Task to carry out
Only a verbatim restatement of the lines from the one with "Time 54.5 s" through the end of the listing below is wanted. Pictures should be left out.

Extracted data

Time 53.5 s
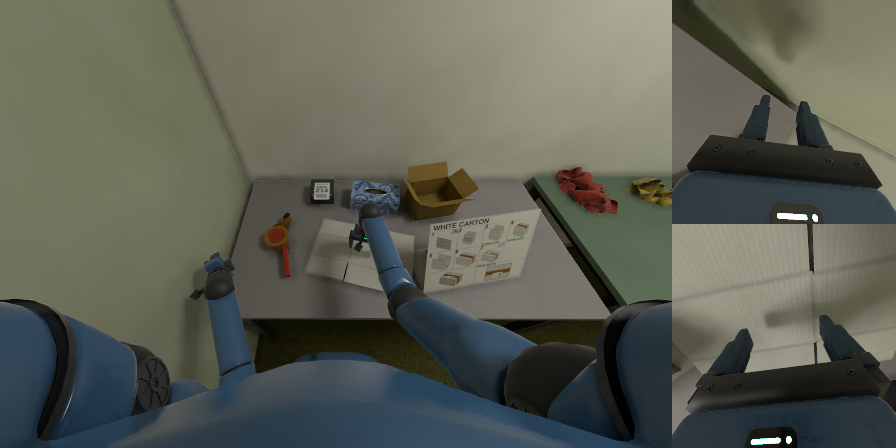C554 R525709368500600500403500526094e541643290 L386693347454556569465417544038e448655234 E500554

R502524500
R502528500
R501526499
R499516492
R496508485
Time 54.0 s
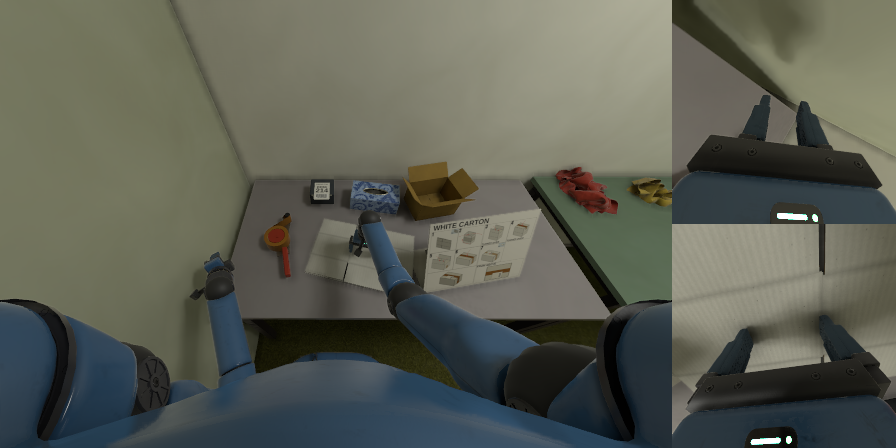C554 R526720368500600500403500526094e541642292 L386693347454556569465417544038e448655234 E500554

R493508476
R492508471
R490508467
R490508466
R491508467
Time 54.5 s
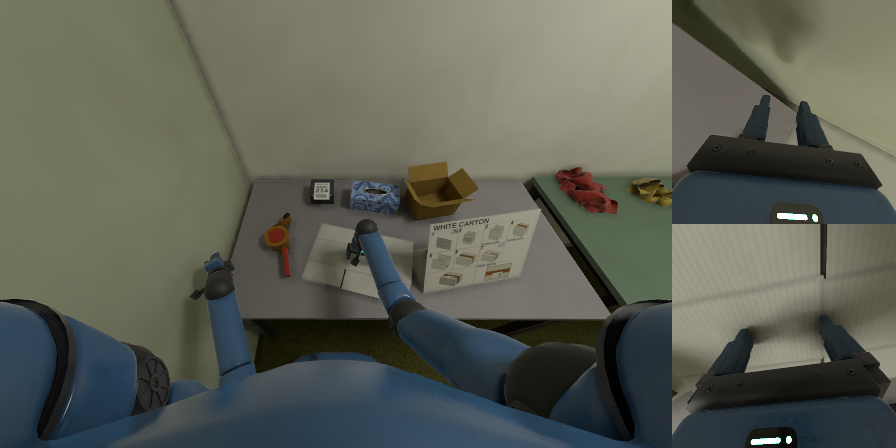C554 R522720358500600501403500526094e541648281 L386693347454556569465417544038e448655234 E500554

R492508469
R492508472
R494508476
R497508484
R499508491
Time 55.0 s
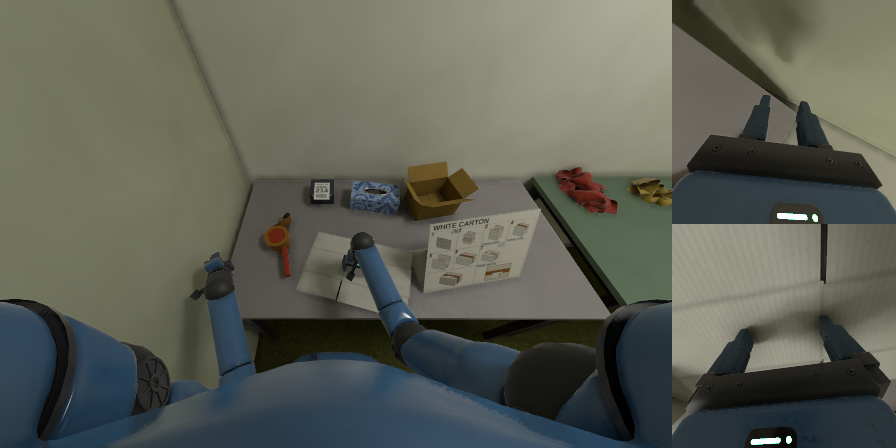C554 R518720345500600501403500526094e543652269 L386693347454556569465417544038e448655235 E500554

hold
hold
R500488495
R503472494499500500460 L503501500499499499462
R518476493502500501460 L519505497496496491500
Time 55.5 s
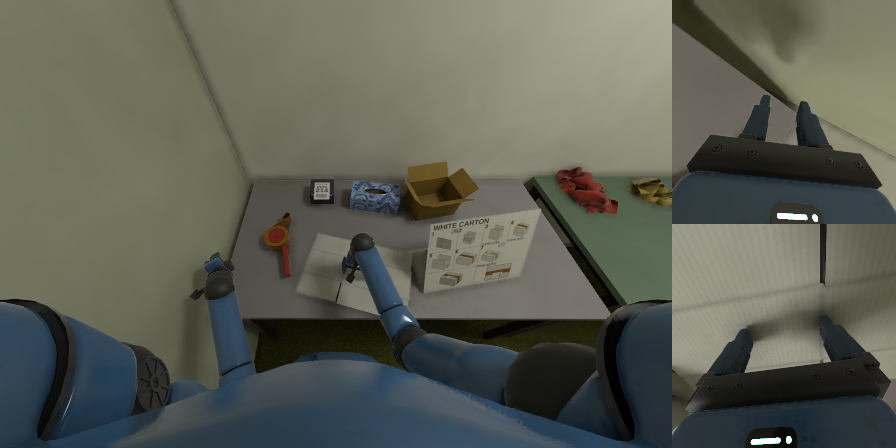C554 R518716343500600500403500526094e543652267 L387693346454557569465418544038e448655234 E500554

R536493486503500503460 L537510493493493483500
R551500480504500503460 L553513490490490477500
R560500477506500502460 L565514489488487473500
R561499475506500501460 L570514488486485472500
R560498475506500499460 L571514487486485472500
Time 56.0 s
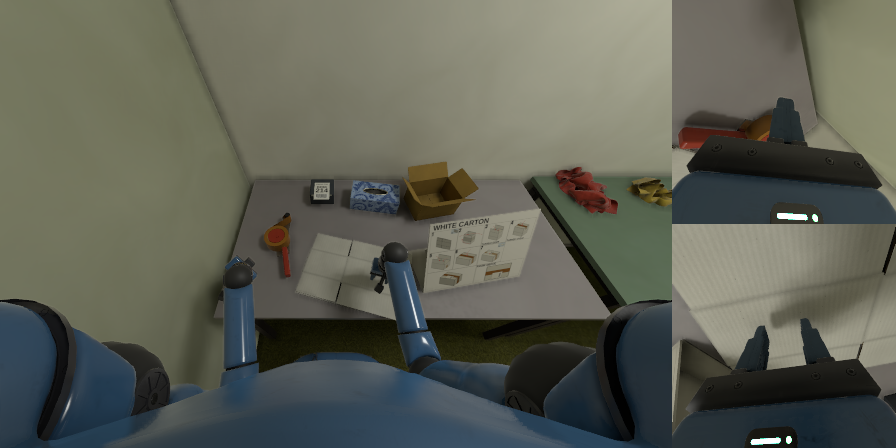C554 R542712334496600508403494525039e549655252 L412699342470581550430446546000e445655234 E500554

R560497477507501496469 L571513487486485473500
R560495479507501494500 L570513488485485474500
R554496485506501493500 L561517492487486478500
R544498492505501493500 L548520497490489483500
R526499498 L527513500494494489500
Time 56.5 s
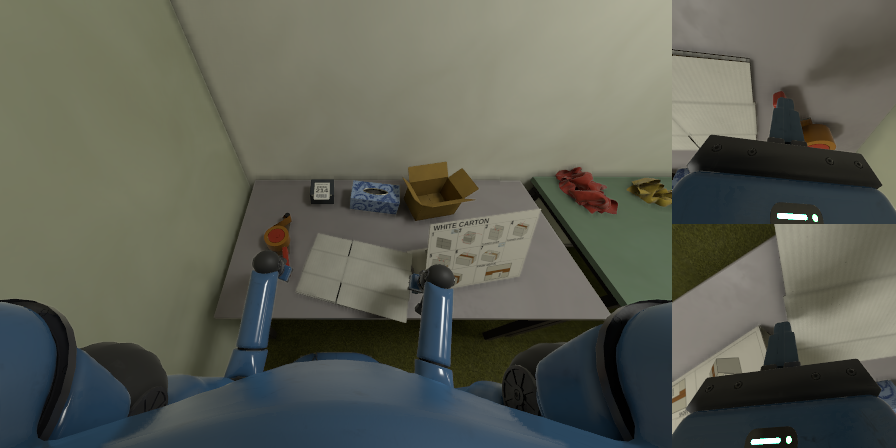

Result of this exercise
Time 54.5 s
C554 R522720358500600501403500526094e541648281 L386693347454556569465417544038e448655234 E500554

R492508469
R492508472
R494508476
R497508484
R499508491
Time 55.0 s
C554 R518720345500600501403500526094e543652269 L386693347454556569465417544038e448655235 E500554

hold
hold
R500488495
R503472494499500500460 L503501500499499499462
R518476493502500501460 L519505497496496491500
Time 55.5 s
C554 R518716343500600500403500526094e543652267 L387693346454557569465418544038e448655234 E500554

R536493486503500503460 L537510493493493483500
R551500480504500503460 L553513490490490477500
R560500477506500502460 L565514489488487473500
R561499475506500501460 L570514488486485472500
R560498475506500499460 L571514487486485472500
Time 56.0 s
C554 R542712334496600508403494525039e549655252 L412699342470581550430446546000e445655234 E500554

R560497477507501496469 L571513487486485473500
R560495479507501494500 L570513488485485474500
R554496485506501493500 L561517492487486478500
R544498492505501493500 L548520497490489483500
R526499498 L527513500494494489500
Time 56.5 s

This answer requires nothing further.